CLI
QuickStart
Before using Gleaner, not that Gleaner does have one prerequisit in the form of an accessible S3 compliant object store. This can be AWS S3, Google Cloud Storage or others. Also, there is the open source and free Minio object store which is used in many of the examples in GleanerIO.
Once you have the object store running and ready you are ready to run Gleaner. Pull down the release that matches your ssysem from version 3.0.4. Below is an example of pulling this down for a Linux system on ADM64 architecture.
wget https://github.com/gleanerio/gleaner/releases/download/v3.0.4-dev/gleaner-v3.0.4-dev-linux-amd64.tar.gz
You will need a configuration file and an example such file can be found in the resources directory. See also the config file in the Gleaner Config page.
You can set the values in this configuration file.

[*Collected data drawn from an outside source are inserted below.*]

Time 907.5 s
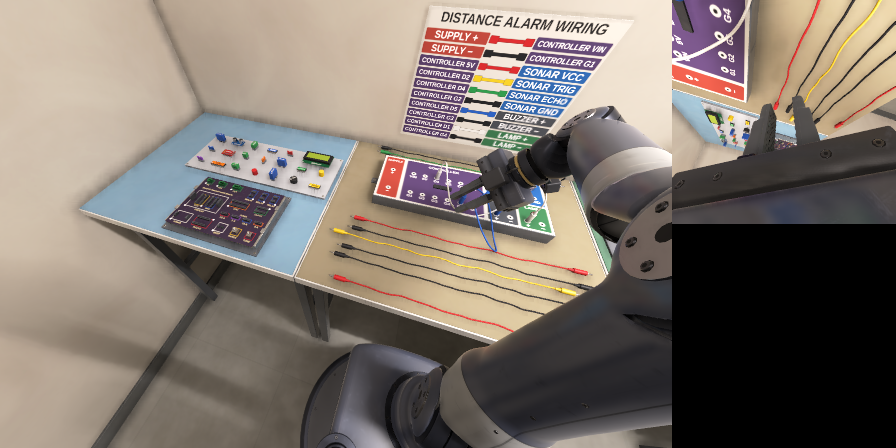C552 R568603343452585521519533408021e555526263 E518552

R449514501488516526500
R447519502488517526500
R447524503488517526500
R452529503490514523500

However, you can leave the Minio value empty and pass then via environment variables. This sort of approach can work better in some orchestration environments or just be a safer approach to managing these keys.
export MINIO_ADDRESS=localhost
export MINIO_PORT=9000
export MINIO_USE_SSL=false
export MINIO_ACCESS_KEY=KEYVALUE
export MINIO_SECRET_KEY=SECRETVALUE
export MINIO_BUCKET=mybucket
With those set and your configuration file in palce you can run Gleaner with
./gleaner -cfg gleanerconfig.yaml --source nameFromCfgFile -rude
EarthCube Gleaner
Usage of /tmp/go-build589932266/b001/exe/main:
-cfg string
Configuration file (can be YAML, JSON) Do NOT provide the extension in the command line. -cfg file not -cfg file.yml (default "config")
-log string
The log level to output (trace | debug | info | warn | error | fatal) (default "warn")
-mode string
Set the mode (full | diff) to index all or just diffs (default "full")
-rude
Ignore any robots.txt crawl delays or allow / disallow statements
-setup
Run Gleaner configuration check and exit
-source string
Override config file source(s) to specify an index target